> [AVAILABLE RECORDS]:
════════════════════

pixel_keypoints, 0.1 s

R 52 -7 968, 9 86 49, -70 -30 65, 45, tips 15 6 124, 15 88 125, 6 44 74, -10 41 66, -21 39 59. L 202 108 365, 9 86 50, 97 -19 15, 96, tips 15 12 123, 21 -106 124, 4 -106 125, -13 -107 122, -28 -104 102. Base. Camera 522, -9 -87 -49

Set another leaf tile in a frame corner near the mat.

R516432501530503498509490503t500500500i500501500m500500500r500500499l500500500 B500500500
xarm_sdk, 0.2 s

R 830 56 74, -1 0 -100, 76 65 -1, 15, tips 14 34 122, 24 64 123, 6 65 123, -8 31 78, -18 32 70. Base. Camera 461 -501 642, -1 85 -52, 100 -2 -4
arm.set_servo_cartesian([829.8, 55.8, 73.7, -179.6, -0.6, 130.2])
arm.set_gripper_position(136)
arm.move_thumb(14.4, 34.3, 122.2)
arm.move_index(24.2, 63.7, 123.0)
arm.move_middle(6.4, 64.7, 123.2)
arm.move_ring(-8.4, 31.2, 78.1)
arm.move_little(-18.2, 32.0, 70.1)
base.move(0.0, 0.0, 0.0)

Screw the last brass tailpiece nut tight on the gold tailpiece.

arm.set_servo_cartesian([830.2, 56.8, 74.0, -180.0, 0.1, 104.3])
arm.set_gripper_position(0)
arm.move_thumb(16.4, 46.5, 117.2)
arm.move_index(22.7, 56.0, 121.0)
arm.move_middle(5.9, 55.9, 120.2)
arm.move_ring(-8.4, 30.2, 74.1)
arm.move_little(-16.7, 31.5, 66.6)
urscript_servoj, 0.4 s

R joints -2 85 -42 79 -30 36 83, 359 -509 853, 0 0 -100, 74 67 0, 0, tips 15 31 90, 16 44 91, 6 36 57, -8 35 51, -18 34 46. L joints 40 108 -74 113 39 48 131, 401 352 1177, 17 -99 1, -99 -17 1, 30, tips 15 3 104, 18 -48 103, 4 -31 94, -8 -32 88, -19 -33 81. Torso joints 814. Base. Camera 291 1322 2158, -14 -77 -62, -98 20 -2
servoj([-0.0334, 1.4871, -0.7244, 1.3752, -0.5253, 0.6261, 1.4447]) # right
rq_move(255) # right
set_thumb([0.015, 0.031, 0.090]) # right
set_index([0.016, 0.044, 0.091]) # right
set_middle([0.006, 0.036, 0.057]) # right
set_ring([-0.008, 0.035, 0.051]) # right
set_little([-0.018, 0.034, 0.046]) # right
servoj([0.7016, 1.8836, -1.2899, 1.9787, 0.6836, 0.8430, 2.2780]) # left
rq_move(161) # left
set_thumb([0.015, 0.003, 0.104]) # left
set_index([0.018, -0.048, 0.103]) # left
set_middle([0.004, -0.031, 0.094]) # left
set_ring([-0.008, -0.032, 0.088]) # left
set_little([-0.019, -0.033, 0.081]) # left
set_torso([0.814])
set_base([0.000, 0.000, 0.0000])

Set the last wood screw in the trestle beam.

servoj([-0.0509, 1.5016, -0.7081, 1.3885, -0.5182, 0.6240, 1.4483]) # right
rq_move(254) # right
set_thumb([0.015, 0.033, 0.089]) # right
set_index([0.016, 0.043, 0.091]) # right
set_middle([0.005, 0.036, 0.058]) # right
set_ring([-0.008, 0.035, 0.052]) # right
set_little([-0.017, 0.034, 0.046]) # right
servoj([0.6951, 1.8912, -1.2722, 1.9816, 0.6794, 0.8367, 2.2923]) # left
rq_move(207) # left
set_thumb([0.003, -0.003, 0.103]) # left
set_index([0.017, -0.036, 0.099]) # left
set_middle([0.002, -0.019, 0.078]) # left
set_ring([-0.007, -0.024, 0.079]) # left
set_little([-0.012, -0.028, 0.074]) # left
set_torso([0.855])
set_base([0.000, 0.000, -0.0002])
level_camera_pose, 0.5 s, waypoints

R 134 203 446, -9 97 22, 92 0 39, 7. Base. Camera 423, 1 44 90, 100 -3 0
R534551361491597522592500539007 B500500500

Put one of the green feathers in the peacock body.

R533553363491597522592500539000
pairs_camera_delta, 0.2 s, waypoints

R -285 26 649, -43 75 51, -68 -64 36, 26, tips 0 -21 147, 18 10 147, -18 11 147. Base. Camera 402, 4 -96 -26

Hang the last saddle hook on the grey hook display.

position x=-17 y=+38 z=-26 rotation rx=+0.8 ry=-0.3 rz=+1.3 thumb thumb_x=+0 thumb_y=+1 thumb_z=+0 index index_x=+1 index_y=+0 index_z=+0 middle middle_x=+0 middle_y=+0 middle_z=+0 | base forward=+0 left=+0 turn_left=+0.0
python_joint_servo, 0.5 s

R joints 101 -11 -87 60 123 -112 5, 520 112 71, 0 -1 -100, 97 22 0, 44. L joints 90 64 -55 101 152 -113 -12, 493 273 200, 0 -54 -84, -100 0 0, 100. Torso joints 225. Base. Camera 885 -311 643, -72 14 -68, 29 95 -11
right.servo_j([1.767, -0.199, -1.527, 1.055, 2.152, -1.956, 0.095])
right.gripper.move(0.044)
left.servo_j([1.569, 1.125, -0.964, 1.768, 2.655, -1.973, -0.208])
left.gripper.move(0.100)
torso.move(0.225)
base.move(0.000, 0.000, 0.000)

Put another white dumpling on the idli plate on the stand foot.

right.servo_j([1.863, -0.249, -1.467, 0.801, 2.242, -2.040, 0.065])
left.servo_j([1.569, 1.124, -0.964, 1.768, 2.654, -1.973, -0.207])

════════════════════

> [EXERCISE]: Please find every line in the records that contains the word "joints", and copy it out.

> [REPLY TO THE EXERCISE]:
R joints -2 85 -42 79 -30 36 83, 359 -509 853, 0 0 -100, 74 67 0, 0, tips 15 31 90, 16 44 91, 6 36 57, -8 35 51, -18 34 46. L joints 40 108 -74 113 39 48 131, 401 352 1177, 17 -99 1, -99 -17 1, 30, tips 15 3 104, 18 -48 103, 4 -31 94, -8 -32 88, -19 -33 81. Torso joints 814. Base. Camera 291 1322 2158, -14 -77 -62, -98 20 -2
R joints 101 -11 -87 60 123 -112 5, 520 112 71, 0 -1 -100, 97 22 0, 44. L joints 90 64 -55 101 152 -113 -12, 493 273 200, 0 -54 -84, -100 0 0, 100. Torso joints 225. Base. Camera 885 -311 643, -72 14 -68, 29 95 -11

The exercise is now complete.